L'activisme anti-OGM pourrait coûter 1.500 milliards de dollars aux pays les plus pauvres de la terre sur 35 ans
John Wu, Robert Atkinson et Val Giddings*
Le texte qui suit est un exercice de haute voltige économique. On peut en discuter jusqu'au bout de la nuit... Il a le mérite de fournir des explications sur la situation actuelle et de poser quelques jalons. Le chiffre avancé de 1.500 milliards de dollars est de l'ordre d'une année de PIB de l'Afrique subsaharienne (1.728 milliards de dollars 2014 selon la Banque Mondiale).
Chaque dollar non réalisé peut constituer une perte supérieure puisque ce dollar ne fructifie pas dans l'économie nationale.

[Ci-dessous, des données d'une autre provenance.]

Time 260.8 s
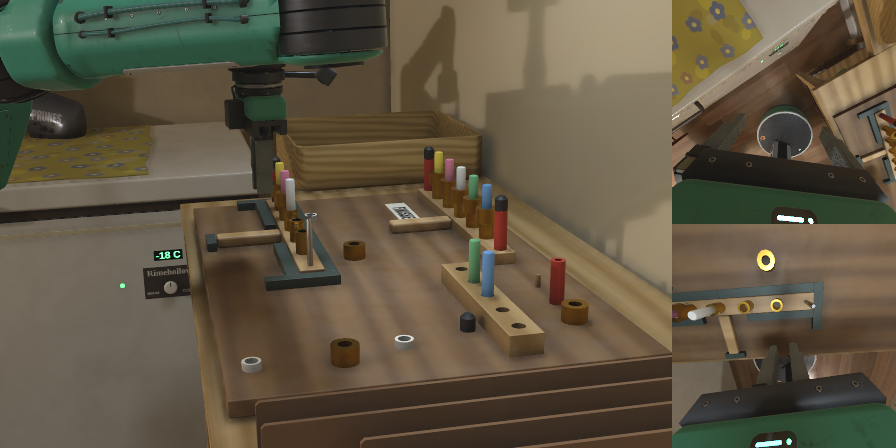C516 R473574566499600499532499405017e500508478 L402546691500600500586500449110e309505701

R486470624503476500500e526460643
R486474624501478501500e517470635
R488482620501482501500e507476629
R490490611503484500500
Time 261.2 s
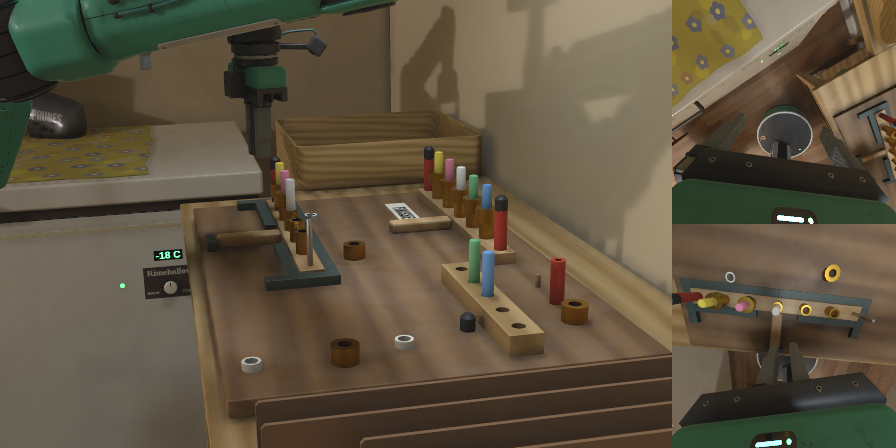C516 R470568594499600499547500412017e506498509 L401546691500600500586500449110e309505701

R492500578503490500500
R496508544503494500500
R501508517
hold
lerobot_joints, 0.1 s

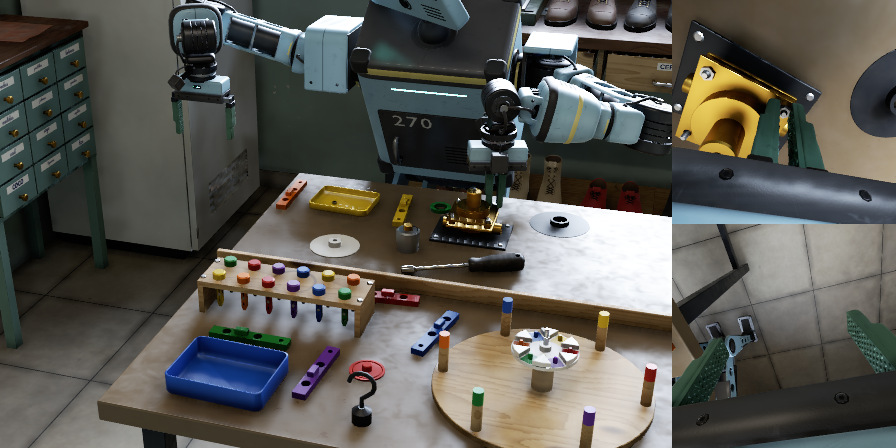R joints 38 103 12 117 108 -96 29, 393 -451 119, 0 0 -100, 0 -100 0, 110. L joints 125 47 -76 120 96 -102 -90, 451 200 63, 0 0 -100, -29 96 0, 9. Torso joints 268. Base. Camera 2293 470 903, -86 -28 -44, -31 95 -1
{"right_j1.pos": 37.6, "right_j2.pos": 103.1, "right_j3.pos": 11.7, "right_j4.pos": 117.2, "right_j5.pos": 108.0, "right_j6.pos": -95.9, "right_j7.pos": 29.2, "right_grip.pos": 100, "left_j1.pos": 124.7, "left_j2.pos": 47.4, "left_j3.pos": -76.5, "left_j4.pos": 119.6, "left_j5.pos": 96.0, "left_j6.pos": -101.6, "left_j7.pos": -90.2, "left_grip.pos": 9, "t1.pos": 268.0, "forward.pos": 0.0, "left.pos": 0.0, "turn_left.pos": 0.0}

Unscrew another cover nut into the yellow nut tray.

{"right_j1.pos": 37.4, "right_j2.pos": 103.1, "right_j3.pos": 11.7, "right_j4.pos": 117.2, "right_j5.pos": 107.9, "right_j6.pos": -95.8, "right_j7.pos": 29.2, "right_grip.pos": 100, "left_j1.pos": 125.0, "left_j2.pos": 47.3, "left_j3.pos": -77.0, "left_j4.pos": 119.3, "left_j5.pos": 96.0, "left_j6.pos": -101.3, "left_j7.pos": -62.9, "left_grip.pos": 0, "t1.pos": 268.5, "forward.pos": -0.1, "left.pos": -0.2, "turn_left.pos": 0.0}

Pour les pays qui importent une partie de leur alimentation, à chaque dollar non réalisé correspond un dollar perdu pour l'achat de nourriture à l'étranger (ou plus, a priori rarement moins dans les pays en développement, selon le différentiel de prix entre production locale et produits importés).
Comme l'a écrit Mme Sylvie Brunel dans Jeune Afrique :
« ...tous les pays qui se sont développés durablement ont commencé par enrichir leurs campagnes. »
Les campagnes contre les organismes génétiquement modifiés (OGM), dont la source est principalement l'Europe, ont créé des obstacles importants au développement et à l'adoption des cultures génétiquement modifiées. Alors qu'elles imposent des coûts considérables sur les économies des pays sources, les politiques et pratiques résultant de ces campagnes affectent de façon disproportionnée les pays ayant le plus besoin d'une agriculture plus productive – en particulier les pays en développement de l'Afrique subsaharienne. L'Information Technology and Innovation Foundation (ITIF) estime que le climat restrictif actuel pour les innovations biotechnologiques agricoles pourrait coûter aux nations à revenu faible ou moyen-inférieur jusqu'à 1.500 milliards de dollars en avantages économiques perdus jusqu'en 2050. En bref, les militants anti-OGM ont érigé des obstacles importants au développement des pays les plus pauvres de la terre...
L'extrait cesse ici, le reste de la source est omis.